Stanford’s AI Index 2025 Tracks China Closing the U.S. Gap
Stanford’s annual report finds Chinese models closing in on U.S. systems as business adoption, investment and AI regulation reach new highs.
Stanford has just published its AI Index 2025, one of the sector’s most comprehensive assessments. The report portrays an industry in which the United States still leads in investment and frontier models, but where China has rapidly narrowed the quality gap.
The other major force emerging from the data is economic: using advanced models has become dramatically cheaper. That helps explain why generative AI has moved from a technology demonstration into products and processes at companies of all sizes.
China closes in on major benchmarks
U.S. companies and institutions released 40 AI models considered notable in 2024, compared with 15 from China and three from Europe, according to Stanford’s AI Index. The gap in output remains wide, and the United States retains a dominant position in creating the most advanced systems.

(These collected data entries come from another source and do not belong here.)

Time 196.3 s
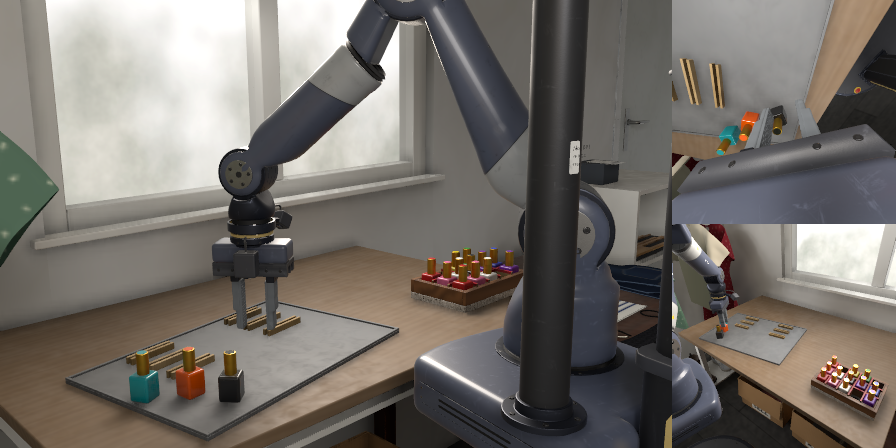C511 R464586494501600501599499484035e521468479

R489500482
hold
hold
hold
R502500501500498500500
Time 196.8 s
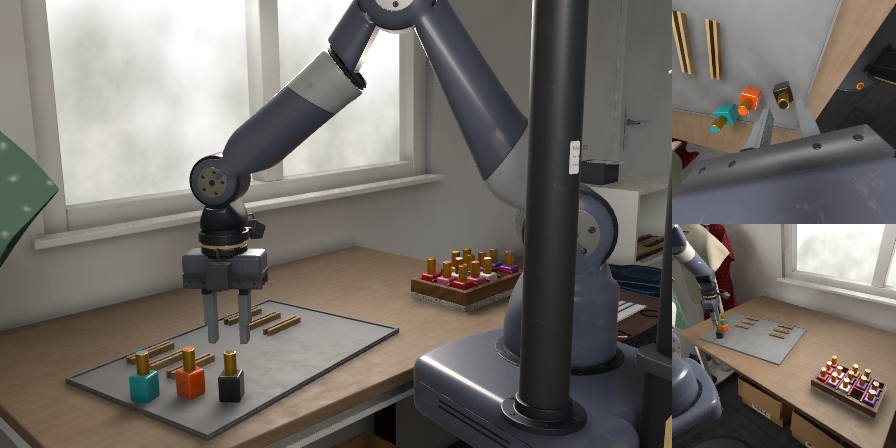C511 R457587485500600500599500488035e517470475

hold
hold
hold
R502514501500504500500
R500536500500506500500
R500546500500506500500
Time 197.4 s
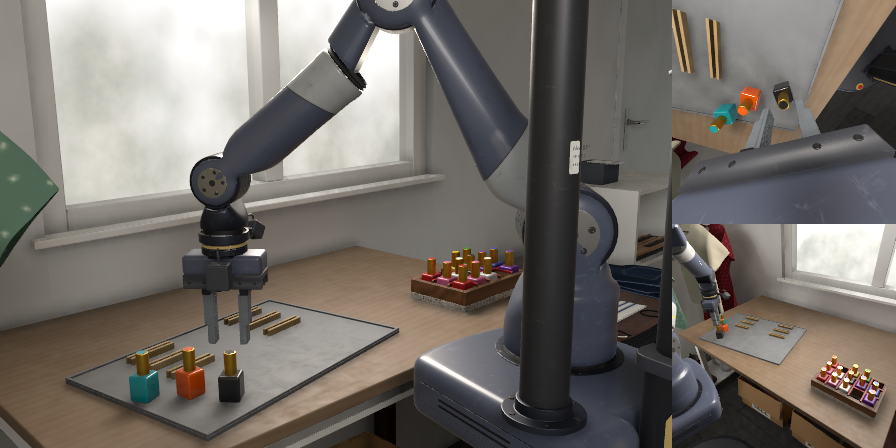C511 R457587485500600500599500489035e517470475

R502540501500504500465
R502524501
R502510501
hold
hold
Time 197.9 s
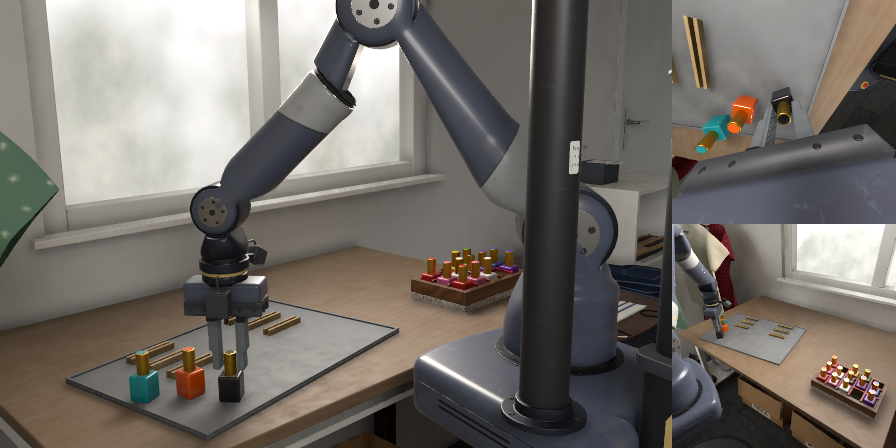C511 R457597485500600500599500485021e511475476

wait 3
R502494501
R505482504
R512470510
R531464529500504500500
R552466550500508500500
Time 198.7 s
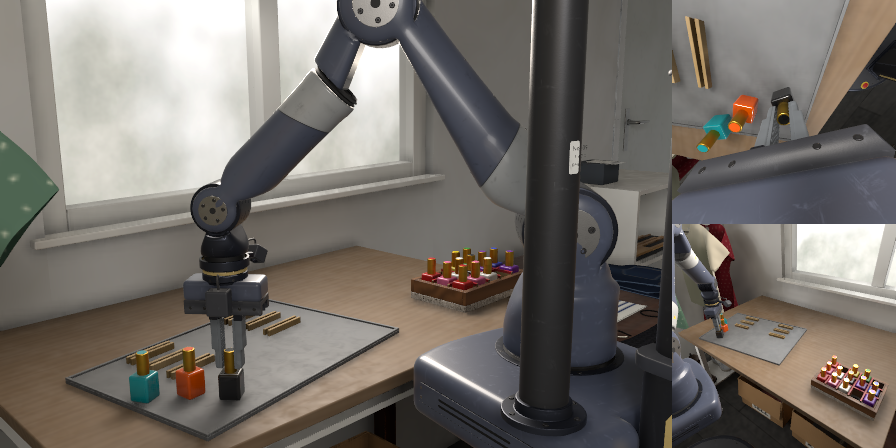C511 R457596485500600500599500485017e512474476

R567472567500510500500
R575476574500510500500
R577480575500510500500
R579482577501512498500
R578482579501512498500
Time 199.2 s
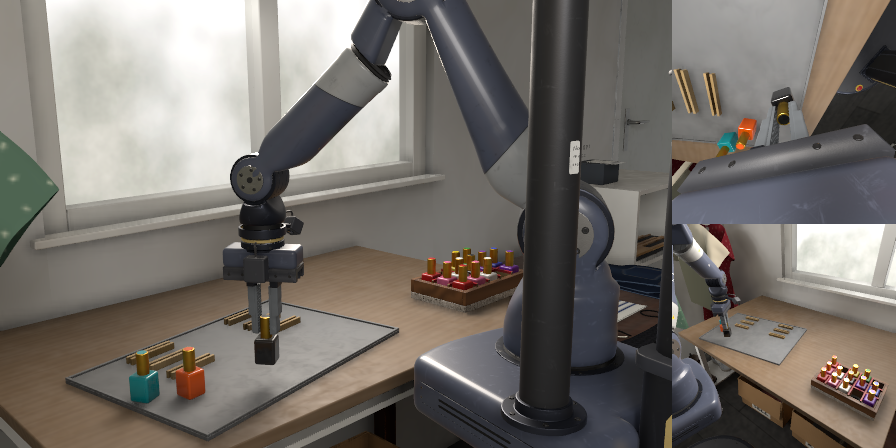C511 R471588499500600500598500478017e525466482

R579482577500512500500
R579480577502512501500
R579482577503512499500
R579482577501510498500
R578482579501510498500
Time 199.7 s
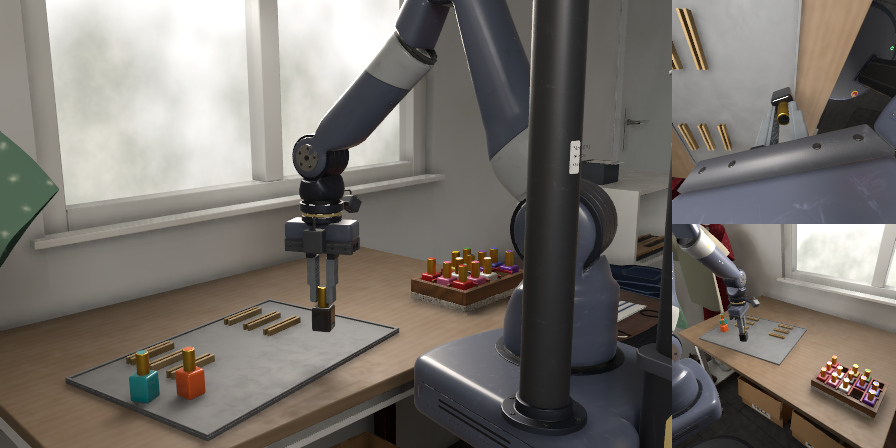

But the performance gap has narrowed. Chinese models are now approaching U.S. systems on widely used tests of general knowledge, coding and mathematics. On MMLU — an exam covering questions from multiple subjects — the gap between the top models from the two countries narrowed to 0.3 percentage points. On HumanEval, a code-generation benchmark, it was 1.6 points; on MATH, 2.4 points.
That does not mean every Chinese model is equivalent to the U.S. leaders, or that national origin is enough to judge a system. Benchmarks are limited measures, and models can perform very differently on real-world tasks, in different languages or in professional settings. But it does show that the technical lead the United States held just two years ago can no longer be taken for granted.
This convergence has geopolitical and commercial consequences. A market with competitive models from more than one bloc reduces dependence on a small group of U.S. providers. At the same time, it intensifies competition for chips, talent, data and developers.
Using a model costs a fraction of what it once did
The decline in prices is one of the report’s most striking figures. Inference — the process of asking an already-trained model to respond or generate content — for a system with performance equivalent to GPT-3.5 became more than 280 times cheaper between November 2022 and October 2024.
The cost fell from about $20 per million tokens to $0.07. Tokens are the units of text models process; roughly speaking, they can be words, parts of words or punctuation marks.
The reduction does not eliminate the costs of deploying AI at scale, especially if a company handles confidential documents, needs highly reliable answers or uses more expensive reasoning models. But it does change which projects are viable. An assistant that analyzes thousands of queries, translates documentation or classifies incidents may no longer be an experiment reserved for large tech companies.
The report also documents efficiency gains in smaller models. Systems with far fewer parameters — the internal values they learn during training — are achieving results that required much larger models just a few years ago. That is a significant trend for phones, personal computers and organizations that want to run AI at lower cost or within their own infrastructure.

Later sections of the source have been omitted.